Asia Bibi s'est adressée pour la première fois à la presse depuis son arrivée au Canada il y a 4 mois. Elle évoque, dans une interview au journal britannique The Telegraph, la loi sur le blasphème qui a failli lui coûter la vie.

«Cette loi sur le blasphème doit être révisée»

Elle déclare: «Le fait qu'au Pakistan, on puisse accuser et condamner quelqu’un pour blasphème sans avoir mené d’investigations sérieuses au préalable, sans disposer de preuves fiables, ne devrait pas être possible. Cette loi sur le blasphème doit être révisée. Elle doit être assortie d’un mécanisme sérieux d’investigation. On ne devrait pas considérer qu’une personne est coupable s’il n’y a pas de preuves concrètes.»

Dans l’interview, elle raconte la terrible épreuve de la prison et sa tristesse de n’avoir pas pu revoir son père avant de quitter le pays.

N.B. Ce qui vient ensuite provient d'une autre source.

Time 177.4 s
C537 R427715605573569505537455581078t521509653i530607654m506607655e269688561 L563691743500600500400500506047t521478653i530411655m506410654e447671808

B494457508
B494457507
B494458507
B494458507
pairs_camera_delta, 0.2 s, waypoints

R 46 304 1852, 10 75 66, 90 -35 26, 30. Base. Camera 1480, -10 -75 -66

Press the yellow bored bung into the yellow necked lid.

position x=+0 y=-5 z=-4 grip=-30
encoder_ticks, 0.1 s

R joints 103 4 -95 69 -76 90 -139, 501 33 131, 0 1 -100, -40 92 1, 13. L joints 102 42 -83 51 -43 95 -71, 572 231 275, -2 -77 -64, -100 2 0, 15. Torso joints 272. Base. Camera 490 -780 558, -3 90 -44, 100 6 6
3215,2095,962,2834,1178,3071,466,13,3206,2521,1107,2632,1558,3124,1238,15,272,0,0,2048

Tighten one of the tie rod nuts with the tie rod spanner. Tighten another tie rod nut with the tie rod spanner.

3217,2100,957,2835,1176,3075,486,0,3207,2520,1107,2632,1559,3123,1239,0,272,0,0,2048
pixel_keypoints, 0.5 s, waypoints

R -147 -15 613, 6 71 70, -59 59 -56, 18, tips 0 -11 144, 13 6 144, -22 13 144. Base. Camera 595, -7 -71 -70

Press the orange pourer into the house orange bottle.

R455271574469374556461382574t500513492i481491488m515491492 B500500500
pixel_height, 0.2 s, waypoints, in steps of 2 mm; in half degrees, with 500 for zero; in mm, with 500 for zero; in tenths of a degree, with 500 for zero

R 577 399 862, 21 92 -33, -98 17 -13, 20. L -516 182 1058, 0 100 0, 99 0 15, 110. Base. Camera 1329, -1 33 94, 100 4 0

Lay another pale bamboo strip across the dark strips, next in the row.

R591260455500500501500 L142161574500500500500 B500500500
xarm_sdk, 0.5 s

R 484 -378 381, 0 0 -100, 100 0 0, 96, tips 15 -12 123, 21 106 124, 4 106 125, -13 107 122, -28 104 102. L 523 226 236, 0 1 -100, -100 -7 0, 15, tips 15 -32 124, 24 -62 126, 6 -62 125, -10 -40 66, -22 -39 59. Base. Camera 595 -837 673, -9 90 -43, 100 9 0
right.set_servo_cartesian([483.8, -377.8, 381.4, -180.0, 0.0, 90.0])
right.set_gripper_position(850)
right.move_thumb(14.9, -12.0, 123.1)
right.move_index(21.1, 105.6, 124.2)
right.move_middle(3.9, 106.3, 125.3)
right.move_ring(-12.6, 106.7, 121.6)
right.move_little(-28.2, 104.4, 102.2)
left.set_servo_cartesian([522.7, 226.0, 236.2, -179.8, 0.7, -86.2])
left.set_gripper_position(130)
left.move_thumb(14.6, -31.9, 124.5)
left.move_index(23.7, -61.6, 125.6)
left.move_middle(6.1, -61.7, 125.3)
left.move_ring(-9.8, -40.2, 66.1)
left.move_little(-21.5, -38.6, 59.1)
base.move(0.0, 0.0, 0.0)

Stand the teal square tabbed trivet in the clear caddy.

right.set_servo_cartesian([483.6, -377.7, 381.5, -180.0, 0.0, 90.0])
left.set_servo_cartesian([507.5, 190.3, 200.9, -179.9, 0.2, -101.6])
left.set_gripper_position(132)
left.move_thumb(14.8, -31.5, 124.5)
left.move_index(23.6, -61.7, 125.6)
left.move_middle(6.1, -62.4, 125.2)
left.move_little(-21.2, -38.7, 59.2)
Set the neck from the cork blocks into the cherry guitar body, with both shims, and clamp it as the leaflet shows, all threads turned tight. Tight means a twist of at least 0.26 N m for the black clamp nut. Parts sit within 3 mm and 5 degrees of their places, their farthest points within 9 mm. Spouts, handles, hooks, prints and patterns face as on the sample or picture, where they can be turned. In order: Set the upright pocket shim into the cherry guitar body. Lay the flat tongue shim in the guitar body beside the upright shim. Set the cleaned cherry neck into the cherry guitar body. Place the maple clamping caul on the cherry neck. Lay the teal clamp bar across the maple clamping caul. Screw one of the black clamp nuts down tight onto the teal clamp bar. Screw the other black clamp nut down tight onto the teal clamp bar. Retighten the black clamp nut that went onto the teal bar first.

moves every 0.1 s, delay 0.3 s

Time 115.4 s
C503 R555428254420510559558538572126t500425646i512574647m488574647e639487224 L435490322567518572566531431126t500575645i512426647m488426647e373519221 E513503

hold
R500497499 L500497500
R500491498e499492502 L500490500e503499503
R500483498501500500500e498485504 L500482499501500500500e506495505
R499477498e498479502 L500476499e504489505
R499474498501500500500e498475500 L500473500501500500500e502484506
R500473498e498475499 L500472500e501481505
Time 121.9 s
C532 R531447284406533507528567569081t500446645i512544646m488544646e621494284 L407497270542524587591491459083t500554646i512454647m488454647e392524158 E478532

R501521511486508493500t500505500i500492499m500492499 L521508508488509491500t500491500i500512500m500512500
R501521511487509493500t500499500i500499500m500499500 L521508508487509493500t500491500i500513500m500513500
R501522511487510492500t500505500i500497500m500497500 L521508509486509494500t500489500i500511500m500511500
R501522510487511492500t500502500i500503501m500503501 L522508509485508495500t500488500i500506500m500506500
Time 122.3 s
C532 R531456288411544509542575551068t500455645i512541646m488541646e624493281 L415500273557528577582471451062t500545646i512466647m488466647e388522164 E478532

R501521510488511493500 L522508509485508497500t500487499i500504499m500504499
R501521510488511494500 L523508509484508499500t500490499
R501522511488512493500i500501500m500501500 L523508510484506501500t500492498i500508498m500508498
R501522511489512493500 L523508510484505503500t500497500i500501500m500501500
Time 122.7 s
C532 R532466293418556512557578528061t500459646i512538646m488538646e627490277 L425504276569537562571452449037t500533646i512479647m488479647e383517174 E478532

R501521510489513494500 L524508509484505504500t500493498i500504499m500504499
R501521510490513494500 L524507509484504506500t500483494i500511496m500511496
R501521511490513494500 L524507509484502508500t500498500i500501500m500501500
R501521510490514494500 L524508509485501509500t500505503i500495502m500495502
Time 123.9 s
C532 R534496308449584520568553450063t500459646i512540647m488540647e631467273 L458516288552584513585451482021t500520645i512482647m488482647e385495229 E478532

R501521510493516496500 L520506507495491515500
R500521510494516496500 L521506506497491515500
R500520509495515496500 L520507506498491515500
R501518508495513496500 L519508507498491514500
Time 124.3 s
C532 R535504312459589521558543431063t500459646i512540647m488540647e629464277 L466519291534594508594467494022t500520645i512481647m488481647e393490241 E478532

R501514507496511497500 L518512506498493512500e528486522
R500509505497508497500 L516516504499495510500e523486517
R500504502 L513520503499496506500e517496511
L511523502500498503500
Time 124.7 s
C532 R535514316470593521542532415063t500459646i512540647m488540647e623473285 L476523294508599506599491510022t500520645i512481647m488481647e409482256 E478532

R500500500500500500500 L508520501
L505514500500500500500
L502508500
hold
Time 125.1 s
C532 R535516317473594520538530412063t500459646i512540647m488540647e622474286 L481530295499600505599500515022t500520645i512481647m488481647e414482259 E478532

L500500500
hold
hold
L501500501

Si à présent, elle est en sécurité, elle n’oublie pas ceux qui sont toujours en prison à cause de cette loi:

«De nombreuses autres personnes sont en prison depuis des années, faussement accusées de blasphème, elles aussi méritent de recevoir un jugement équitable.»

Elle a refusé de renier sa foi en échange d'une libération immédiate

À cause de cette loi, Asia a passé 9 ans en prison avant que la Cour suprême du Pakistan ne finisse par l’acquitter il y a presque 1 ans. Elle a ensuite été placée sous protection policière pendant 7 mois avant de pouvoir rejoindre sa famille qui l’attendait au Canada.

Jan Figel, premier envoyé spécial de l’Union Européenne pour la liberté de religion et de conviction dont le rôle de médiateur a participé à son extradition, l’a décrite au Telegraph comme étant «une femme admirable de courage et une mère aimante qui a refusé de renier sa foi chrétienne en échange d’une liberté immédiate.»

Asia Bibi vit désormais dans un endroit tenu secret au Canada. Elle espère pouvoir déménager en Europe dans les prochains mois. La chrétienne pakistanaise a passé des années dans le couloir de la mort après une fausse accusation de blasphème.

La loi anti-blasphème touche de nombreux chrétiens

Au Pakistan, la minorité chrétienne, fortement discriminée, est particulièrement touchée par la loi anti-blasphème, souvent utilisée de manière injuste entre voisins pour régler des conflits mineurs. Les chiffres sont parlants. Au Pakistan, les chrétiens représentent environ 4% de la population totale, mais 12% des 691 cas de blasphème enregistrés en 2015 impliquent des chrétiens.

La violence exercée contre les chrétiens au Pakistan est extrême depuis plusieurs années. En 2018, par exemple, au moins 28 d’entre eux y ont été tués en raison de leur foi, 56 chrétiens sont actuellement emprisonnés et 28 églises ont été détruites.